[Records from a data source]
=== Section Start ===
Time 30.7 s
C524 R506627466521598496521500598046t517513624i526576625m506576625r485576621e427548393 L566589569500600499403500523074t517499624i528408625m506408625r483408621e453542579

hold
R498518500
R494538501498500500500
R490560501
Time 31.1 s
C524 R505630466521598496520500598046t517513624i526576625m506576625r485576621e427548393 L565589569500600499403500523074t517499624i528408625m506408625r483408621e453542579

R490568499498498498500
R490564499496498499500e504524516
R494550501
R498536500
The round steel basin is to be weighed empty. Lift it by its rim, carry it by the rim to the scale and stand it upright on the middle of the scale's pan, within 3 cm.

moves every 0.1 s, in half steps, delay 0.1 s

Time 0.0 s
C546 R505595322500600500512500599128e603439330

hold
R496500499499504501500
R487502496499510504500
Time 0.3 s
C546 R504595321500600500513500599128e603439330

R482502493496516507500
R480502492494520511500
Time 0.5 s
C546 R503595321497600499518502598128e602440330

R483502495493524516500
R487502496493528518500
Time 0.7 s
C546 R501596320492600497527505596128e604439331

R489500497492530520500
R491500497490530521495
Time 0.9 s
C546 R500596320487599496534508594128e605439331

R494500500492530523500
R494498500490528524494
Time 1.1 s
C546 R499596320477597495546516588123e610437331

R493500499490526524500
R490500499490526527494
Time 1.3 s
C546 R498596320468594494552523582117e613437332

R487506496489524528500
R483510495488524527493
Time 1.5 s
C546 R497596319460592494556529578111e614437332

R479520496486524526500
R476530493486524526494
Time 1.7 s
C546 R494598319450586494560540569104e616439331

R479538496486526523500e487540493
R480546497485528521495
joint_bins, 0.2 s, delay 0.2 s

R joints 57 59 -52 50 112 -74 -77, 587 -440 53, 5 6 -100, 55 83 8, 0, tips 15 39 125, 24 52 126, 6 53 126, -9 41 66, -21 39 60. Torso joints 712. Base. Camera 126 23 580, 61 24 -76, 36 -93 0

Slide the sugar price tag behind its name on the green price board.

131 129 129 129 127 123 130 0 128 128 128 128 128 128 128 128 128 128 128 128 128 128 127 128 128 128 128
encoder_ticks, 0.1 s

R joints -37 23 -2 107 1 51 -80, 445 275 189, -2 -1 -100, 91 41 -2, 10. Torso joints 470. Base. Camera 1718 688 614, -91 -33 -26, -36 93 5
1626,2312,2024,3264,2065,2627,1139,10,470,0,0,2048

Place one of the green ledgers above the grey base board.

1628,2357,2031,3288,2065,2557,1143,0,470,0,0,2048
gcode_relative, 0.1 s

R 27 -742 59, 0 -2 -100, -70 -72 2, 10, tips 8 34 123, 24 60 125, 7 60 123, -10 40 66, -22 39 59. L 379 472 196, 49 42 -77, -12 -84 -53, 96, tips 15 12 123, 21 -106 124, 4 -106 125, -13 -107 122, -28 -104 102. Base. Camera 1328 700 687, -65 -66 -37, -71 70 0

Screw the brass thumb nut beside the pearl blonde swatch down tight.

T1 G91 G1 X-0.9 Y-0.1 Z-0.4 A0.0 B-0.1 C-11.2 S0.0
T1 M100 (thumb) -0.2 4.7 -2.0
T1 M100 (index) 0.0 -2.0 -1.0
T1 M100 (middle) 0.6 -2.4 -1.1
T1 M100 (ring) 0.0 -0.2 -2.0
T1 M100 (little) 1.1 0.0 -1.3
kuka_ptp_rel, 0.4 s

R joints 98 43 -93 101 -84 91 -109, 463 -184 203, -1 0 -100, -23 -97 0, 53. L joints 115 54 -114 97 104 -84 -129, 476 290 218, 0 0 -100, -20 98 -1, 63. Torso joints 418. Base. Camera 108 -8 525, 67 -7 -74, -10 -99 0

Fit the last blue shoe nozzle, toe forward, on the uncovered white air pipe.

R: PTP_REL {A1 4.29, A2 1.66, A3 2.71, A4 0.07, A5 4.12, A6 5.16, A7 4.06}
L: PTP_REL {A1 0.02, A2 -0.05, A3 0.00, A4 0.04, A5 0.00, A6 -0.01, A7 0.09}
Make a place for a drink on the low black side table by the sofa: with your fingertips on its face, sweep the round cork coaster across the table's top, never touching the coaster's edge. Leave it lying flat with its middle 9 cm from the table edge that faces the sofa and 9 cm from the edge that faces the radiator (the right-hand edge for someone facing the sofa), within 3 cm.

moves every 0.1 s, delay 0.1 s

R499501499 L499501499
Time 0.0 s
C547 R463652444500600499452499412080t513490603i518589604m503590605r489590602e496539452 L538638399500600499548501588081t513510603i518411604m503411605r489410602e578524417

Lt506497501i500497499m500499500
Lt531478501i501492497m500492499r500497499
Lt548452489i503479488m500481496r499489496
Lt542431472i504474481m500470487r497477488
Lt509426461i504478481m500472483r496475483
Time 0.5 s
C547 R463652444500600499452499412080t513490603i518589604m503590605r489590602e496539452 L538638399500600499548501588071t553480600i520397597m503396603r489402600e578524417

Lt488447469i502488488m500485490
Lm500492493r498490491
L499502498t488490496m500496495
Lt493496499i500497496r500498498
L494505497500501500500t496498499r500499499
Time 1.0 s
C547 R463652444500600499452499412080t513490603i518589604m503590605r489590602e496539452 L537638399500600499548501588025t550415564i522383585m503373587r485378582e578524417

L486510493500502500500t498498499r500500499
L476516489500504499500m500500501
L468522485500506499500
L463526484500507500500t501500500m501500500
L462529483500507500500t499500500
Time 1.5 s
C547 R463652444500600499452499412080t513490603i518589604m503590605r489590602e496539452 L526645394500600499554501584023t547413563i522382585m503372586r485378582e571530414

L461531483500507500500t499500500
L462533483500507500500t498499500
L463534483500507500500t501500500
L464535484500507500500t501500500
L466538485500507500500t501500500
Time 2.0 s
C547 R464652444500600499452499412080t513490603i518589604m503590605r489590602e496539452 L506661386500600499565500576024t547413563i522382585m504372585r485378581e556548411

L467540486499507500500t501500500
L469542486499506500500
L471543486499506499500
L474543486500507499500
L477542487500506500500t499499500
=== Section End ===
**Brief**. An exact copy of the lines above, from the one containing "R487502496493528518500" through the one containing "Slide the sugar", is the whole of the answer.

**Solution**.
R487502496493528518500
Time 0.7 s
C546 R501596320492600497527505596128e604439331

R489500497492530520500
R491500497490530521495
Time 0.9 s
C546 R500596320487599496534508594128e605439331

R494500500492530523500
R494498500490528524494
Time 1.1 s
C546 R499596320477597495546516588123e610437331

R493500499490526524500
R490500499490526527494
Time 1.3 s
C546 R498596320468594494552523582117e613437332

R487506496489524528500
R483510495488524527493
Time 1.5 s
C546 R497596319460592494556529578111e614437332

R479520496486524526500
R476530493486524526494
Time 1.7 s
C546 R494598319450586494560540569104e616439331

R479538496486526523500e487540493
R480546497485528521495
joint_bins, 0.2 s, delay 0.2 s

R joints 57 59 -52 50 112 -74 -77, 587 -440 53, 5 6 -100, 55 83 8, 0, tips 15 39 125, 24 52 126, 6 53 126, -9 41 66, -21 39 60. Torso joints 712. Base. Camera 126 23 580, 61 24 -76, 36 -93 0

Slide the sugar price tag behind its name on the green price board.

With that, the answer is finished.